It was hoped that the return of slick tyres, a big reduction in aerodynamic downforce, adjustable front wings and Kinetic Energy Recovery Systems for 2009 would generate much closer racing than in recent years.

But although cars are now able to follow each other a little more closely owing to a reduced aerodynamic wake, passing moves have not been noticeably more frequent.

Brawn believes the key reason for this is that the cars still generate much too high a proportion of their overall grip from aerodynamic surfaces, which are sensitive to turbulence, rather than mechanical grip from the tyres – and that no amount of tinkering will work until this nettle is grasped.

“I still think we’ve got the ratio of tyre grip and aerodynamic grip wrong,” he said at Suzuka last weekend.

“I think we’ve got far too much aerodynamic grip and not enough tyre grip.

“We really want a lot of tyre and mechanical grip and we want to diminish dramatically the aerodynamic grip, and then I think you’ll get cars that can race with each other more effectively.

“These cars are better than we had last year, for sure.
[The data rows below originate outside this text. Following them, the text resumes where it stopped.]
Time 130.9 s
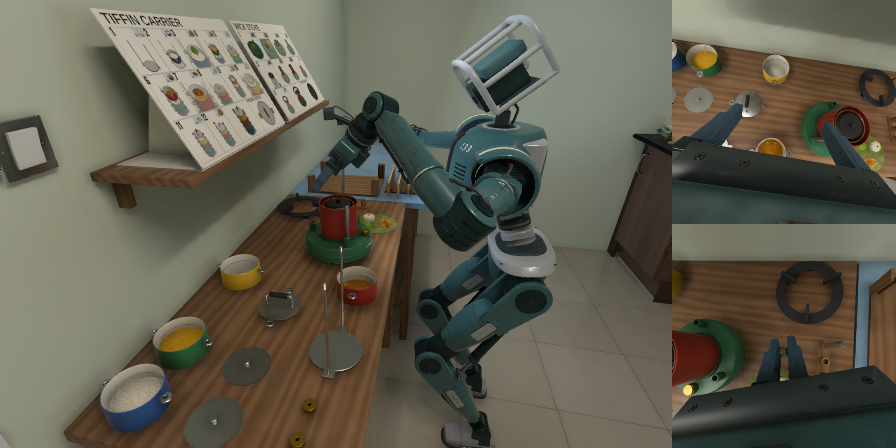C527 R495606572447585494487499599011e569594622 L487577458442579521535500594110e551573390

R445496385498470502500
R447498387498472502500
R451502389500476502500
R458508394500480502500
“But we’ve still got cars which rely heavily on aerodynamic performance, and because they do, it’s very difficult to create a package whereby one car can follow another.”

One factor that blunted the planned downforce reduction was the loophole in the regulations that spawned the controversial twin-diffuser designs pioneered by Brawn, Toyota and Williams and subsequently developed by the rest of the F1 grid.

But Brawn believes the damage was done earlier, when teams resisted more radical measures to slash downforce and the governing body acquiesced.

“I think there was a reasonable push to be very draconian with the aerodynamic regulations, and it was resisted too much,” he said.

Brawn’s comments echo the assessment of the FIA’s technical consultant Tony Purnell, who admitted earlier this year that the rule changes had not gone nearly far enough and described the F1 community as “deeply conservative”.

“If we’re going to give the fans what they want, we’ve got to take another step,” he said.

Brawn conceded, however, that identifying the problem and finding effective solutions were two different matters.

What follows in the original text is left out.